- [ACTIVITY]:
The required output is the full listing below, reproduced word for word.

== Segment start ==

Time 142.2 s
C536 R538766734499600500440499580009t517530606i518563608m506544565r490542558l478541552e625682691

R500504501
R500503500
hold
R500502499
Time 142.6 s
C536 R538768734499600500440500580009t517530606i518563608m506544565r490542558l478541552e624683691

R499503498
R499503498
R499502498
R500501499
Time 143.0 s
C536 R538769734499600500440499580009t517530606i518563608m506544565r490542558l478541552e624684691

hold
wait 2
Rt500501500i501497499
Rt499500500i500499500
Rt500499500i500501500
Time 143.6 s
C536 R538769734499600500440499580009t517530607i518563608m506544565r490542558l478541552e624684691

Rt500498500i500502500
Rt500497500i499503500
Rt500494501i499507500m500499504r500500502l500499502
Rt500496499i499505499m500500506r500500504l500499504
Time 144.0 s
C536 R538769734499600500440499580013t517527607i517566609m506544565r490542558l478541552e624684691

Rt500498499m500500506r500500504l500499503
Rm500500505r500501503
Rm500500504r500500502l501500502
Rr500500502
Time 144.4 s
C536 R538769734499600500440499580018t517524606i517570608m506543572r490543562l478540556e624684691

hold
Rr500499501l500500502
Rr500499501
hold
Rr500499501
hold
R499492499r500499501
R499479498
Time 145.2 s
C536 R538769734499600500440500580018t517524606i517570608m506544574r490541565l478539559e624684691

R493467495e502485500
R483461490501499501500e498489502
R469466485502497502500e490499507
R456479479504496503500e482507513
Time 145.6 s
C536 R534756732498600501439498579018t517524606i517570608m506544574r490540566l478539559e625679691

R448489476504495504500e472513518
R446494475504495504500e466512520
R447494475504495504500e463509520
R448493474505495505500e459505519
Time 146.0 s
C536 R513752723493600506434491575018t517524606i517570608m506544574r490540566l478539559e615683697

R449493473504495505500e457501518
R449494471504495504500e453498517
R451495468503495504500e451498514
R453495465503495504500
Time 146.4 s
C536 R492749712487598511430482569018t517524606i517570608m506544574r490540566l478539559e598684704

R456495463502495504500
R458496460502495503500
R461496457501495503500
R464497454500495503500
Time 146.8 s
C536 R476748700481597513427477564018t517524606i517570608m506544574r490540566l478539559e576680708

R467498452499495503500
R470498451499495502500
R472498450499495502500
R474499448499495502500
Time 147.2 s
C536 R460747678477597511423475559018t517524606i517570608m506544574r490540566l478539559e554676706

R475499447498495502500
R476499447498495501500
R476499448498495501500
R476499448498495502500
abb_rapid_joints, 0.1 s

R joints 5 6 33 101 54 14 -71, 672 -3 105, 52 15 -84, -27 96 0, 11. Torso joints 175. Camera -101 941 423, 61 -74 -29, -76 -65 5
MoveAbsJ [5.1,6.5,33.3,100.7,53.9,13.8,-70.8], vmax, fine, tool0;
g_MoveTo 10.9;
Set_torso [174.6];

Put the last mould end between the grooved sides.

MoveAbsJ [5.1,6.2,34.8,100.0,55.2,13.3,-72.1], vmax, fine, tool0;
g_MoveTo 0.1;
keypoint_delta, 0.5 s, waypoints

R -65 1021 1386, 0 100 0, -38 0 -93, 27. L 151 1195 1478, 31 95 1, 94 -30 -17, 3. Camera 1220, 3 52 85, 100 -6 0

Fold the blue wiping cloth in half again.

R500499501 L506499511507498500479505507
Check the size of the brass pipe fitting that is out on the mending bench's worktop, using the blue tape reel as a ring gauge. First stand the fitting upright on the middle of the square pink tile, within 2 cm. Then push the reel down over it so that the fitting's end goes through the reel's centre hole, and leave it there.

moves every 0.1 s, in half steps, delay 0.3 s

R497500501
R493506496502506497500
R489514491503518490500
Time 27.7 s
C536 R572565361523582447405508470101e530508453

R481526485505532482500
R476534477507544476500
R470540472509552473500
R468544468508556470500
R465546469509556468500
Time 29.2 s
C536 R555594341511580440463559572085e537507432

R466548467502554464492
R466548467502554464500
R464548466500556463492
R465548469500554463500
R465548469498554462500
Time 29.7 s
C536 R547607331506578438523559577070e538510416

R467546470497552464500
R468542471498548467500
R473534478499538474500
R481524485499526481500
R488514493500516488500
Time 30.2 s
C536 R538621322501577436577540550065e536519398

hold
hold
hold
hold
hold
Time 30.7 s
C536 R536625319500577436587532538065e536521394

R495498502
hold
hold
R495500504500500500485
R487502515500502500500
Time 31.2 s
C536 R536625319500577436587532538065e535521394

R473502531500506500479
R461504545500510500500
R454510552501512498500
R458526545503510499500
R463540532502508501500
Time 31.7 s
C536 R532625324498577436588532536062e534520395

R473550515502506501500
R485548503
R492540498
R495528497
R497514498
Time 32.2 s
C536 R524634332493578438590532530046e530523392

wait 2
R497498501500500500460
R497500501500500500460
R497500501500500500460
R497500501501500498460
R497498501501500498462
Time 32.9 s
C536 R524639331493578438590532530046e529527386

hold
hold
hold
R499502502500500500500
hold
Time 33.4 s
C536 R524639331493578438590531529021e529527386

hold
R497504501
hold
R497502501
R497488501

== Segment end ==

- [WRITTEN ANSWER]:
Time 142.2 s
C536 R538766734499600500440499580009t517530606i518563608m506544565r490542558l478541552e625682691

R500504501
R500503500
hold
R500502499
Time 142.6 s
C536 R538768734499600500440500580009t517530606i518563608m506544565r490542558l478541552e624683691

R499503498
R499503498
R499502498
R500501499
Time 143.0 s
C536 R538769734499600500440499580009t517530606i518563608m506544565r490542558l478541552e624684691

hold
wait 2
Rt500501500i501497499
Rt499500500i500499500
Rt500499500i500501500
Time 143.6 s
C536 R538769734499600500440499580009t517530607i518563608m506544565r490542558l478541552e624684691

Rt500498500i500502500
Rt500497500i499503500
Rt500494501i499507500m500499504r500500502l500499502
Rt500496499i499505499m500500506r500500504l500499504
Time 144.0 s
C536 R538769734499600500440499580013t517527607i517566609m506544565r490542558l478541552e624684691

Rt500498499m500500506r500500504l500499503
Rm500500505r500501503
Rm500500504r500500502l501500502
Rr500500502
Time 144.4 s
C536 R538769734499600500440499580018t517524606i517570608m506543572r490543562l478540556e624684691

hold
Rr500499501l500500502
Rr500499501
hold
Rr500499501
hold
R499492499r500499501
R499479498
Time 145.2 s
C536 R538769734499600500440500580018t517524606i517570608m506544574r490541565l478539559e624684691

R493467495e502485500
R483461490501499501500e498489502
R469466485502497502500e490499507
R456479479504496503500e482507513
Time 145.6 s
C536 R534756732498600501439498579018t517524606i517570608m506544574r490540566l478539559e625679691

R448489476504495504500e472513518
R446494475504495504500e466512520
R447494475504495504500e463509520
R448493474505495505500e459505519
Time 146.0 s
C536 R513752723493600506434491575018t517524606i517570608m506544574r490540566l478539559e615683697

R449493473504495505500e457501518
R449494471504495504500e453498517
R451495468503495504500e451498514
R453495465503495504500
Time 146.4 s
C536 R492749712487598511430482569018t517524606i517570608m506544574r490540566l478539559e598684704

R456495463502495504500
R458496460502495503500
R461496457501495503500
R464497454500495503500
Time 146.8 s
C536 R476748700481597513427477564018t517524606i517570608m506544574r490540566l478539559e576680708

R467498452499495503500
R470498451499495502500
R472498450499495502500
R474499448499495502500
Time 147.2 s
C536 R460747678477597511423475559018t517524606i517570608m506544574r490540566l478539559e554676706

R475499447498495502500
R476499447498495501500
R476499448498495501500
R476499448498495502500
abb_rapid_joints, 0.1 s

R joints 5 6 33 101 54 14 -71, 672 -3 105, 52 15 -84, -27 96 0, 11. Torso joints 175. Camera -101 941 423, 61 -74 -29, -76 -65 5
MoveAbsJ [5.1,6.5,33.3,100.7,53.9,13.8,-70.8], vmax, fine, tool0;
g_MoveTo 10.9;
Set_torso [174.6];

Put the last mould end between the grooved sides.

MoveAbsJ [5.1,6.2,34.8,100.0,55.2,13.3,-72.1], vmax, fine, tool0;
g_MoveTo 0.1;
keypoint_delta, 0.5 s, waypoints

R -65 1021 1386, 0 100 0, -38 0 -93, 27. L 151 1195 1478, 31 95 1, 94 -30 -17, 3. Camera 1220, 3 52 85, 100 -6 0

Fold the blue wiping cloth in half again.

R500499501 L506499511507498500479505507
Check the size of the brass pipe fitting that is out on the mending bench's worktop, using the blue tape reel as a ring gauge. First stand the fitting upright on the middle of the square pink tile, within 2 cm. Then push the reel down over it so that the fitting's end goes through the reel's centre hole, and leave it there.

moves every 0.1 s, in half steps, delay 0.3 s

R497500501
R493506496502506497500
R489514491503518490500
Time 27.7 s
C536 R572565361523582447405508470101e530508453

R481526485505532482500
R476534477507544476500
R470540472509552473500
R468544468508556470500
R465546469509556468500
Time 29.2 s
C536 R555594341511580440463559572085e537507432

R466548467502554464492
R466548467502554464500
R464548466500556463492
R465548469500554463500
R465548469498554462500
Time 29.7 s
C536 R547607331506578438523559577070e538510416

R467546470497552464500
R468542471498548467500
R473534478499538474500
R481524485499526481500
R488514493500516488500
Time 30.2 s
C536 R538621322501577436577540550065e536519398

hold
hold
hold
hold
hold
Time 30.7 s
C536 R536625319500577436587532538065e536521394

R495498502
hold
hold
R495500504500500500485
R487502515500502500500
Time 31.2 s
C536 R536625319500577436587532538065e535521394

R473502531500506500479
R461504545500510500500
R454510552501512498500
R458526545503510499500
R463540532502508501500
Time 31.7 s
C536 R532625324498577436588532536062e534520395

R473550515502506501500
R485548503
R492540498
R495528497
R497514498
Time 32.2 s
C536 R524634332493578438590532530046e530523392

wait 2
R497498501500500500460
R497500501500500500460
R497500501500500500460
R497500501501500498460
R497498501501500498462
Time 32.9 s
C536 R524639331493578438590532530046e529527386

hold
hold
hold
R499502502500500500500
hold
Time 33.4 s
C536 R524639331493578438590531529021e529527386

hold
R497504501
hold
R497502501
R497488501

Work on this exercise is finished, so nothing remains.